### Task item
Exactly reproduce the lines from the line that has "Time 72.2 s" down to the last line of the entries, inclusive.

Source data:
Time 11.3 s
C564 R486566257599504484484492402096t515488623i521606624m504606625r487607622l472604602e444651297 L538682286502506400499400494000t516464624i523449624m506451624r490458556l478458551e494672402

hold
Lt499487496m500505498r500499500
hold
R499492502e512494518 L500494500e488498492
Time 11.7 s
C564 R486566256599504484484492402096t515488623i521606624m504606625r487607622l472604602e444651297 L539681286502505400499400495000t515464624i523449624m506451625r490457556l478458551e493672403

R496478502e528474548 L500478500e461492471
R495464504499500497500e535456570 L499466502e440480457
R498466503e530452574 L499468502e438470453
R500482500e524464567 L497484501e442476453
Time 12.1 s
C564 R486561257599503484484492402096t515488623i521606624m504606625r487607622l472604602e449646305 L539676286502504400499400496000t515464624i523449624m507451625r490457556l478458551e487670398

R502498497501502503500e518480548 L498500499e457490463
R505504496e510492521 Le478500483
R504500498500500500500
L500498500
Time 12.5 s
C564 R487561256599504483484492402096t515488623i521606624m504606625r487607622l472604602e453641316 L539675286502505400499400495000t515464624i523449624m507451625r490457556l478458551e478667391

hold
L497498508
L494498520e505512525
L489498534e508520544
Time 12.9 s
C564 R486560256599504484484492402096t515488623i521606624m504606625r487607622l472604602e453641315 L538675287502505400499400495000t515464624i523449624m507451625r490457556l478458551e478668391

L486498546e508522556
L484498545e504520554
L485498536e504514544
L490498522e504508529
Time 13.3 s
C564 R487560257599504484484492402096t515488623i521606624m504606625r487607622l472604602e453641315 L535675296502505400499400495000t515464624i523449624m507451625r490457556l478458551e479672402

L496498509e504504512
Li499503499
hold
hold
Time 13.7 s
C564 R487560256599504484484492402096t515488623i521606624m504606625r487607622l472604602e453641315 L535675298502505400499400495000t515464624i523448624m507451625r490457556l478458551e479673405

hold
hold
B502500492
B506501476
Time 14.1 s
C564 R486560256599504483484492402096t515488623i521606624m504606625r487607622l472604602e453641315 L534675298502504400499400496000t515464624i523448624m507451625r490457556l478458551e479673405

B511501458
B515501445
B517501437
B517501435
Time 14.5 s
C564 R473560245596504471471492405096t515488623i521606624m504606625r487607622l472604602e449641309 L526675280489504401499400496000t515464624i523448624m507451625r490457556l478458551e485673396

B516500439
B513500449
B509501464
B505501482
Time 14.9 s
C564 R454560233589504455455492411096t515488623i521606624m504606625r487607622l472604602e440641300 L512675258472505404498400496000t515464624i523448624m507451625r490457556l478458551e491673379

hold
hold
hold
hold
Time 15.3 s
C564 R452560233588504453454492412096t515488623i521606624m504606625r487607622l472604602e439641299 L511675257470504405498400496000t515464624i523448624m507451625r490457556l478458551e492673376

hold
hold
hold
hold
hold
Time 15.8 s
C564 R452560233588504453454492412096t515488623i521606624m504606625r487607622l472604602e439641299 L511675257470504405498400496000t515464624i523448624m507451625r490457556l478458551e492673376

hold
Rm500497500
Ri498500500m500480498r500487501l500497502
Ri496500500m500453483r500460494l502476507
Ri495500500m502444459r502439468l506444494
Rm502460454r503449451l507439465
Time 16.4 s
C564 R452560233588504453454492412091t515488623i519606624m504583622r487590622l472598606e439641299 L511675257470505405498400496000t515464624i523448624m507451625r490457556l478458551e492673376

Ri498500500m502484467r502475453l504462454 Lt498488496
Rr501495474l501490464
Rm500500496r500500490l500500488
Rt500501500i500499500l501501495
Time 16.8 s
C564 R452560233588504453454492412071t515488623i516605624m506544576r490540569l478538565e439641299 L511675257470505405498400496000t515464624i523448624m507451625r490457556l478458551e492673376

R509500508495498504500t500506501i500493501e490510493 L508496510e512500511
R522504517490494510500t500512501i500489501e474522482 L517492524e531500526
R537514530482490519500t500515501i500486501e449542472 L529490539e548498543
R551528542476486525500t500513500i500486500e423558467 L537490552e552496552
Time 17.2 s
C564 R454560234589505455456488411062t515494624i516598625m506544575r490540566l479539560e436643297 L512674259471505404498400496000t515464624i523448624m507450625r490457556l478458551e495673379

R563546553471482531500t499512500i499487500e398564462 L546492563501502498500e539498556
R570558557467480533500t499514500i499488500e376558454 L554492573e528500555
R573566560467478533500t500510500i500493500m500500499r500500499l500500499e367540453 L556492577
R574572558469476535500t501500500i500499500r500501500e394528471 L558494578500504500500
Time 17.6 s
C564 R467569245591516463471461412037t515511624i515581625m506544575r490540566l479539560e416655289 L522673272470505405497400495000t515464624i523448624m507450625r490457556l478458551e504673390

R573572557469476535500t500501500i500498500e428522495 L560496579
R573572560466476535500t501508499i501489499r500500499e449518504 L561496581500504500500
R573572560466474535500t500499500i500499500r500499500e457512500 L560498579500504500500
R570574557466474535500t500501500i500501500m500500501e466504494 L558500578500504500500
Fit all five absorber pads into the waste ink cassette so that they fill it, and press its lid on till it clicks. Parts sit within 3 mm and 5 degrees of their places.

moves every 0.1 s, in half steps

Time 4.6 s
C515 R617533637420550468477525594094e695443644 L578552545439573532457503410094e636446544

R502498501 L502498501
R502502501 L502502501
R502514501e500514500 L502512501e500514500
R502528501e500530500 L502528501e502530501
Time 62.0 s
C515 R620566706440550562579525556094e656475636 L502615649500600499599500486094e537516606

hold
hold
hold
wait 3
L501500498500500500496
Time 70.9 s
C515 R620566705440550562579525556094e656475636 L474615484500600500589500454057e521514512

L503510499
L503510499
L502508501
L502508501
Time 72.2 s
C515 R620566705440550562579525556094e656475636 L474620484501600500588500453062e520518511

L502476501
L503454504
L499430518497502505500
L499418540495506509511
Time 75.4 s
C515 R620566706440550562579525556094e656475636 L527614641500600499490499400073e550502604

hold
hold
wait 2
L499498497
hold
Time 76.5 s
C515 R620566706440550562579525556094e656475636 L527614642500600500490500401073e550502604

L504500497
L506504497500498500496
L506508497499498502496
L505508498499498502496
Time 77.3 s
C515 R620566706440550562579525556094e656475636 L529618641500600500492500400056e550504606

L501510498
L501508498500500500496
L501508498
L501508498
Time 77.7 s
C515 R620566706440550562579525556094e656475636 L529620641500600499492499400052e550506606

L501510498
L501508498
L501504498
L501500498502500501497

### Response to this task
Time 72.2 s
C515 R620566705440550562579525556094e656475636 L474620484501600500588500453062e520518511

L502476501
L503454504
L499430518497502505500
L499418540495506509511
Time 75.4 s
C515 R620566706440550562579525556094e656475636 L527614641500600499490499400073e550502604

hold
hold
wait 2
L499498497
hold
Time 76.5 s
C515 R620566706440550562579525556094e656475636 L527614642500600500490500401073e550502604

L504500497
L506504497500498500496
L506508497499498502496
L505508498499498502496
Time 77.3 s
C515 R620566706440550562579525556094e656475636 L529618641500600500492500400056e550504606

L501510498
L501508498500500500496
L501508498
L501508498
Time 77.7 s
C515 R620566706440550562579525556094e656475636 L529620641500600499492499400052e550506606

L501510498
L501508498
L501504498
L501500498502500501497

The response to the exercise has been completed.